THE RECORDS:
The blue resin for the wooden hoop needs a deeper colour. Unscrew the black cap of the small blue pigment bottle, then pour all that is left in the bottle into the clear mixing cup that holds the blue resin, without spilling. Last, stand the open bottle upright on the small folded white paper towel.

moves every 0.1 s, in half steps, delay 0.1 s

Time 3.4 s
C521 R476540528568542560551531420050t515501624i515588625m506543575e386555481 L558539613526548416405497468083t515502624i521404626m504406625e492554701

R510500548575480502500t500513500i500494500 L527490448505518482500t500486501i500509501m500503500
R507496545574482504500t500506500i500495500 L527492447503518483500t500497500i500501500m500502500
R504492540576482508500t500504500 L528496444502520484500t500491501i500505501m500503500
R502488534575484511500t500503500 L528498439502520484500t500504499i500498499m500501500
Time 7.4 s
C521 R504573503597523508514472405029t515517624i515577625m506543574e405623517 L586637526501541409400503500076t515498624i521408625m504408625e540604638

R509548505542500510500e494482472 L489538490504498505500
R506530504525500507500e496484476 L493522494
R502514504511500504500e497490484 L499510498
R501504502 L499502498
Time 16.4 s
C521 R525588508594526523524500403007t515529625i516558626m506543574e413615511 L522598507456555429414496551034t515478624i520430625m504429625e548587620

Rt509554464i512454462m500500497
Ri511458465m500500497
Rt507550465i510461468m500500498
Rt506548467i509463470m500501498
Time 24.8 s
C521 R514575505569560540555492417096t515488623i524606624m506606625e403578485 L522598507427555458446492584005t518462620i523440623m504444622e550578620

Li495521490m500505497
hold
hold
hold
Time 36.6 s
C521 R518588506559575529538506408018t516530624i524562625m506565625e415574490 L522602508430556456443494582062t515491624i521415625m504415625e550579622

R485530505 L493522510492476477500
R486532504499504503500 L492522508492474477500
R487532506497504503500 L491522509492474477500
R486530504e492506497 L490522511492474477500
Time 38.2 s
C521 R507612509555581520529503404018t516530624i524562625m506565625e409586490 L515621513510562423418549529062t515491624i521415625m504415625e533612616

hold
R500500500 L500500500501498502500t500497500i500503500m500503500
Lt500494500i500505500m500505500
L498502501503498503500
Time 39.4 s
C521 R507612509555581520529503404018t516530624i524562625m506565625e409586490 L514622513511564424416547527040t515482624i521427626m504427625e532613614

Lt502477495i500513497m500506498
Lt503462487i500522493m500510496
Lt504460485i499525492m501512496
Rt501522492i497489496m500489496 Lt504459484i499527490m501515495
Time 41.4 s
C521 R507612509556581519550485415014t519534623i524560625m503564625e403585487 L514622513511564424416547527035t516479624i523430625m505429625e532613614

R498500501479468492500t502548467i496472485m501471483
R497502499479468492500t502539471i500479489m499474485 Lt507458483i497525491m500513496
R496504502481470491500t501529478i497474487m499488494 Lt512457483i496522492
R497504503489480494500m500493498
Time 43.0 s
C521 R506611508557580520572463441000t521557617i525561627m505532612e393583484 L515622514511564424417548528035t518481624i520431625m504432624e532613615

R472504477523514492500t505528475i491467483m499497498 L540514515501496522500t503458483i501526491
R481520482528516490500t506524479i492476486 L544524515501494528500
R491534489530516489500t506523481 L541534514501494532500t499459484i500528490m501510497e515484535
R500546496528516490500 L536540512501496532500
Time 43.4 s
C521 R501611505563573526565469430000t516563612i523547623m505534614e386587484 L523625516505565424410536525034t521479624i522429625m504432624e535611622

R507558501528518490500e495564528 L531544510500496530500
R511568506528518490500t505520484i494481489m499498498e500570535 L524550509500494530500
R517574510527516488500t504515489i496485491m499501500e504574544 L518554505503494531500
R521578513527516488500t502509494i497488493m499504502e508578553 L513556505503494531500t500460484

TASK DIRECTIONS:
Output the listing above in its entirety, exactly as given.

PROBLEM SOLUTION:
The blue resin for the wooden hoop needs a deeper colour. Unscrew the black cap of the small blue pigment bottle, then pour all that is left in the bottle into the clear mixing cup that holds the blue resin, without spilling. Last, stand the open bottle upright on the small folded white paper towel.

moves every 0.1 s, in half steps, delay 0.1 s

Time 3.4 s
C521 R476540528568542560551531420050t515501624i515588625m506543575e386555481 L558539613526548416405497468083t515502624i521404626m504406625e492554701

R510500548575480502500t500513500i500494500 L527490448505518482500t500486501i500509501m500503500
R507496545574482504500t500506500i500495500 L527492447503518483500t500497500i500501500m500502500
R504492540576482508500t500504500 L528496444502520484500t500491501i500505501m500503500
R502488534575484511500t500503500 L528498439502520484500t500504499i500498499m500501500
Time 7.4 s
C521 R504573503597523508514472405029t515517624i515577625m506543574e405623517 L586637526501541409400503500076t515498624i521408625m504408625e540604638

R509548505542500510500e494482472 L489538490504498505500
R506530504525500507500e496484476 L493522494
R502514504511500504500e497490484 L499510498
R501504502 L499502498
Time 16.4 s
C521 R525588508594526523524500403007t515529625i516558626m506543574e413615511 L522598507456555429414496551034t515478624i520430625m504429625e548587620

Rt509554464i512454462m500500497
Ri511458465m500500497
Rt507550465i510461468m500500498
Rt506548467i509463470m500501498
Time 24.8 s
C521 R514575505569560540555492417096t515488623i524606624m506606625e403578485 L522598507427555458446492584005t518462620i523440623m504444622e550578620

Li495521490m500505497
hold
hold
hold
Time 36.6 s
C521 R518588506559575529538506408018t516530624i524562625m506565625e415574490 L522602508430556456443494582062t515491624i521415625m504415625e550579622

R485530505 L493522510492476477500
R486532504499504503500 L492522508492474477500
R487532506497504503500 L491522509492474477500
R486530504e492506497 L490522511492474477500
Time 38.2 s
C521 R507612509555581520529503404018t516530624i524562625m506565625e409586490 L515621513510562423418549529062t515491624i521415625m504415625e533612616

hold
R500500500 L500500500501498502500t500497500i500503500m500503500
Lt500494500i500505500m500505500
L498502501503498503500
Time 39.4 s
C521 R507612509555581520529503404018t516530624i524562625m506565625e409586490 L514622513511564424416547527040t515482624i521427626m504427625e532613614

Lt502477495i500513497m500506498
Lt503462487i500522493m500510496
Lt504460485i499525492m501512496
Rt501522492i497489496m500489496 Lt504459484i499527490m501515495
Time 41.4 s
C521 R507612509556581519550485415014t519534623i524560625m503564625e403585487 L514622513511564424416547527035t516479624i523430625m505429625e532613614

R498500501479468492500t502548467i496472485m501471483
R497502499479468492500t502539471i500479489m499474485 Lt507458483i497525491m500513496
R496504502481470491500t501529478i497474487m499488494 Lt512457483i496522492
R497504503489480494500m500493498
Time 43.0 s
C521 R506611508557580520572463441000t521557617i525561627m505532612e393583484 L515622514511564424417548528035t518481624i520431625m504432624e532613615

R472504477523514492500t505528475i491467483m499497498 L540514515501496522500t503458483i501526491
R481520482528516490500t506524479i492476486 L544524515501494528500
R491534489530516489500t506523481 L541534514501494532500t499459484i500528490m501510497e515484535
R500546496528516490500 L536540512501496532500
Time 43.4 s
C521 R501611505563573526565469430000t516563612i523547623m505534614e386587484 L523625516505565424410536525034t521479624i522429625m504432624e535611622

R507558501528518490500e495564528 L531544510500496530500
R511568506528518490500t505520484i494481489m499498498e500570535 L524550509500494530500
R517574510527516488500t504515489i496485491m499501500e504574544 L518554505503494531500
R521578513527516488500t502509494i497488493m499504502e508578553 L513556505503494531500t500460484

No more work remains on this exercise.